Three Movies That Changed My Life
I know it sounds like a bold claim - the kind of claim somebody only makes about something they're trying to sell and they know you don't want. But in the case of the three movies that we will discuss over the next few days, it's all true. You see, I watched them as a teenager, and frankly they changed the way that I saw the world and well, I still love them. What I want to do is discuss them, talk about what made them so wonderful, and maybe address what it was about the films that made such an impression on me.
3. Blade Runner
I was 15 years old, shopping in the "city" away from my small town where I grew up. While going through the video store I saw Blade Runner on VHS and bought it on a whim. (Seriously, what were they doing selling an R-rated movie to a 15 year old!?) $25 was a sick price to pay, and I have no idea why I bought it, but I did. All my friends were annoyed that there was a black bar at the top and bottom of the screen - they'd never seen a movie with that before. I tried telling them that we were seeing more of the film, but they didn't care - they wanted the picture to fill the screen.
What struck me most deeply about Blade Runner was the fantastically dirty and "used" feeling that Ridley Scott's future of 2019 had. For me, the film was all about atmosphere. I still love the shot of the futuristic chinatown with the flying cars, and I could watch the opening scene with the landscape of LA, the fire rising from the refineries, and the flaming eye over and over again. I was captivated by the idea that a robot could possibly be a person and for a short while I obsessed over finding a way to "know" beyond a shadow of a doubt that I was not a robot.
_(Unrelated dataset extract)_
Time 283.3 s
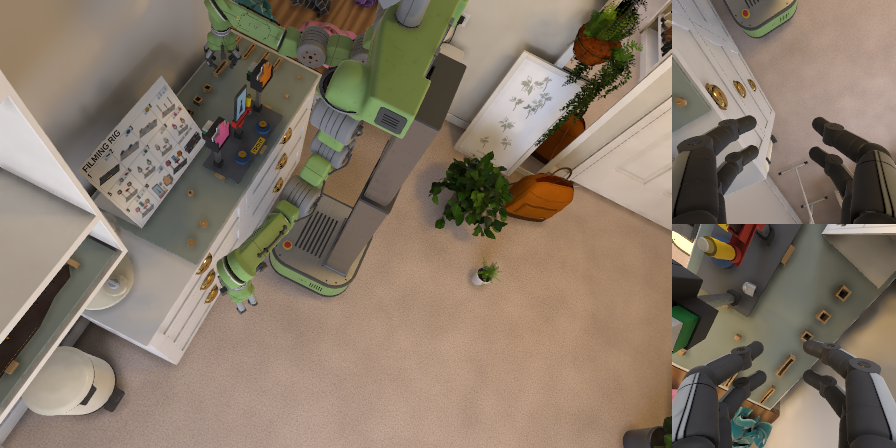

I had inadvertently picked the director's cut of the movie and so had no idea that there was ever a "happy ending" to this movie. When I finally saw the happy ending (with the atrocious voice-over delivered maliciously by an unenthusiastic Harrison Ford) I was so glad that I hadn't seen the theatrical version first. If I had, I'd probably never have fallen in love with the dank, wet, neon landscape of noire Los Angeles, 2019.
After seeing the film, I purchased the Philip K. Dick novel Do Androids Dream of Electric Sheep? and read it through (twice, I think). I played the PC game through at least three times. It barely ran on my Hewlett Packard 133MHz Pentium. I bought the soundtrack at a Premium and became infatuated with the electronic music of Vangelis. His music transported me to neon cityscapes of unimaginable beauty. Never mind that they weren't real - as I sat in my basement bedroom in my boring small town, I traveled to amazing places because of Vangelis.
A few years later I got a DVD player and along with it my first DVD copy of Blade Runner. Finally, when I made the move to HD, Blade Runner: The Final Cut was the first movie I purchased on Blu-Ray. All in all, it's hard to imagine what kind of a person I would be if I hadn't seen Blade Runner. I know it's an outrageous claim, but it is a fact that my imagination has been greatly stimulated and inspired by this film. On top of all that, and most importantly, it brought me the earliest sparks of philosophical self-reflection which eventually drove me to Christ. Until I pondered my own existence because of the existential questions that I struggled over after seeing this movie, I was a fairly shallow (though I remained consistently self-absorbed) young man. It helped make me the man I am today.
A few years ago I found out that Harrison Ford hated making this movie - that he was miserable during the whole shoot and that he would never work with Ridley Scott again after his experience. I found it so unbelievable that I still refuse to accept it as truth. Frankly, how could anyone be miserable, having been in the coolest, awesomest, deepest, most imaginative movie ever made!?
So that's the third most influential movie in my life. Tomorrow, we'll talk about number two.